Budgeting apps are great — until you stop opening them. A spreadsheet is the opposite. It's bare-bones, fully customizable, and almost everyone already has access to one (Google Sheets is free). For people who want to actually understand where their money goes, a spreadsheet is hard to beat.
Here's how to build one in about 15 minutes.
Why a Spreadsheet Beats an App
Apps automate tracking, but the automation is also their weakness. You see categorized totals without ever feeling the spending. A spreadsheet forces you to type each expense in. That tiny friction is what makes you notice patterns.
Spreadsheets also work the way you want them to. No paid tier, no missing categories, no random app updates that break your workflow.
Categories to Track
Keep your categories simple. Too many and you'll quit. Too few and you'll miss patterns. Most people do well with these:
- Housing — rent/mortgage, HOA, property tax
- Utilities — electric, gas, water, internet, phone
- Groceries — food at home
- Dining — restaurants, takeout, coffee
- Transportation — gas, car payment, insurance, parking, transit
- Health — insurance, prescriptions, copays
- Personal — clothing, haircuts, gym
- Entertainment — streaming, concerts, hobbies
- Subscriptions — anything recurring
- Debt payments — credit cards, loans
- Savings — emergency fund, investing
- Miscellaneous — everything else
A Simple Spreadsheet Setup
Open Google Sheets and create three tabs:
Tab 1: Transactions. Columns: Date, Description, Category, Amount. Every time you spend, add a row. Use a dropdown for Category (Data > Data validation).
Tab 2: Monthly Summary. A pivot table or SUMIF formula that adds up each category for the current month. Compare against your budget.
Tab 3: Budget. Two columns: Category and Budgeted Amount. This is your target spending.
For automatic monthly totals, the SUMIF formula looks like this:
=SUMIF(Transactions!C:C, "Groceries", Transactions!D:D)
This adds up every "Groceries" amount in your transactions tab.
How to Stay Consistent
The biggest spreadsheet killer is falling behind. Three habits that help:
Update once a day. Spend 60 seconds at night entering the day's expenses. It's faster than catching up at the end of the week.
Use receipts or your bank app. Don't try to remember what you spent. Pull it directly from receipts or your bank's transaction list.
Review weekly, not daily. Looking at totals every day is overwhelming. Once a week is enough to spot trends.
A Template You Can Copy
If you want a head start, search Google Sheets for "monthly budget template" — Google has built-in templates that include exactly this structure. Customize the categories to match your life.
Add a column for "Notes" if you want to track context ("birthday gift" or "work expense, will be reimbursed"). It helps you understand spending spikes later.
What to Do With the Data
After one month of tracking, look for three things:
- Categories you consistently overspend on. These are your problem areas.
- Surprise leaks.
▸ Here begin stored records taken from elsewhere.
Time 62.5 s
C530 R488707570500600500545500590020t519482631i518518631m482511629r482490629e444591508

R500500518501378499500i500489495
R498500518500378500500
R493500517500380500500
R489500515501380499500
Subscriptions you forgot. $80/month on coffee. $150 on lunch you thought was $60.
- Easy wins. Categories where you can cut without feeling pain.
Use what you learn to set a real zero-based budget for next month.
How Tracking Helps Your Credit
Knowing exactly what you spend means you always have money set aside for credit card and loan payments. That keeps your payment history perfect, which is the biggest factor in your credit score.
If you're new to credit, pair your tracking habit with a credit-builder card so your good habits start showing up on your credit report.
The Bottom Line
A spreadsheet is the most flexible, free, and effective way to track expenses. It takes 15 minutes to set up and 5 minutes a day to maintain. After one month you'll know exactly where your money goes — and you can finally start steering it where you want.